Saigh was born in Springfield, Ill., in 1905, the son of Lebanese immigrants who owned a chain of grocery stores. The oldest of five children, Saigh was brought up in Kewanee, Ill., and attended Bradley University.
He loved sports and was an excellent student, graduating from the Northwestern University School of Law at the age of 21. Saigh’s commitment to hard work and determination led to his rapid rise to success as an attorney.
In 1946, he became an investor in historic downtown St. Louis by purchasing the architecturally notable Railway Exchange Building and Syndicate Trust Building. In the late 1940s, Saigh and Robert Hannegan, postmaster general and Democratic Party chairman, purchased the St. Louis Cardinals from Sam Breadon. In 1949, when Hannegan’s health failed, Saigh bought out his partner’s share.
Saigh knew little about the business of baseball, but he was a quick study and worked hard to learn as much as he could, as quickly as he could, about America’s pastime. He was considered a generous and fair owner by players and fans alike.
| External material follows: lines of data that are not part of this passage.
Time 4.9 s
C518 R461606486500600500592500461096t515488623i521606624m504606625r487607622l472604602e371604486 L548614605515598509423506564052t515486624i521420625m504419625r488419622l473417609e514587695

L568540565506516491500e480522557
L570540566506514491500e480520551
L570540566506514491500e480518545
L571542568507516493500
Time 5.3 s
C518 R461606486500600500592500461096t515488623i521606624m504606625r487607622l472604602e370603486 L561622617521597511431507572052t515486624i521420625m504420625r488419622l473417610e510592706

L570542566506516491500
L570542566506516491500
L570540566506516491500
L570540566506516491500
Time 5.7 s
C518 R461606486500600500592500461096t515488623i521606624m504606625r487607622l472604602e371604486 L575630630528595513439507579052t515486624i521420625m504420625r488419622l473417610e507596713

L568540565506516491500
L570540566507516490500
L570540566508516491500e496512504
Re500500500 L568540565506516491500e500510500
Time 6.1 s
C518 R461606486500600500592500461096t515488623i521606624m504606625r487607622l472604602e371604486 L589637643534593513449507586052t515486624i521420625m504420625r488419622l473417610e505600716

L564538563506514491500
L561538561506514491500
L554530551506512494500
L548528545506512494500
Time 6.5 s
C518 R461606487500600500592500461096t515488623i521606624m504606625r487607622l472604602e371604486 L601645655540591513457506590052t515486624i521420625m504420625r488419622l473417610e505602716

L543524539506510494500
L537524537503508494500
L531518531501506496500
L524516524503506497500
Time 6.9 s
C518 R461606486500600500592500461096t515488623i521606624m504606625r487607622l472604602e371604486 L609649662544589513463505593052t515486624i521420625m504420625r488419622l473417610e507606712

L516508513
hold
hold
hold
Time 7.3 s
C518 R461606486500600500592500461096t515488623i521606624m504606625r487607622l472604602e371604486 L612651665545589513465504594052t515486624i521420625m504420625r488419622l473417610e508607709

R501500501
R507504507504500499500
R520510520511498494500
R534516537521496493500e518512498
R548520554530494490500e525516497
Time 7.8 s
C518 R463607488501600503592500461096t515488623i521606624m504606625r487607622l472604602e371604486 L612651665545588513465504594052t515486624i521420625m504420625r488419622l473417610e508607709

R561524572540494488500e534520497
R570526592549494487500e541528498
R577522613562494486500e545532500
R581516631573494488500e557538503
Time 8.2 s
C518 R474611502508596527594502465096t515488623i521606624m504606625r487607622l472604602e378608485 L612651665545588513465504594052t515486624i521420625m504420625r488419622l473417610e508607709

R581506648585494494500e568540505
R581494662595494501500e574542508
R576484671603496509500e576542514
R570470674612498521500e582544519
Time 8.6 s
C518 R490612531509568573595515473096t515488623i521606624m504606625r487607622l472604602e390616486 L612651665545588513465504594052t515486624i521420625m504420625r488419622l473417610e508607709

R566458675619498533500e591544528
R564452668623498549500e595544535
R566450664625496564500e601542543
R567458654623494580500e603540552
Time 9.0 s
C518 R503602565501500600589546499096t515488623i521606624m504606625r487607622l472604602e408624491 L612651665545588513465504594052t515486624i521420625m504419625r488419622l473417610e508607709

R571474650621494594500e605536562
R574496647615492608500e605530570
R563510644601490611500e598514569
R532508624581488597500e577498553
Early on, he gave many players — including rookies — substantial salary raises, above and beyond major-league guidelines.
In one famous incident from the spring of 1952, Saigh put a blank contract in front of the legendary Stan Musial and told him to fill in the amount he felt he deserved. “Stan the Man” wrote in $85,000. The figure was acceptable to both parties.
In 1953, Saigh sold the team to Anheuser-Busch for $750,000 less than he would have received from out-of-state interests. He was adamant that the Cardinals stay in St. Louis, and his act ensured this.
In his later years, Saigh devoted himself to friends and family, and to assisting those less fortunate. He died in 1999 at the age of 94, after a brief illness.
The Saigh Foundation pays tribute to him by continuing to honor his contribution to the community and by extending his most important gifts to those in need.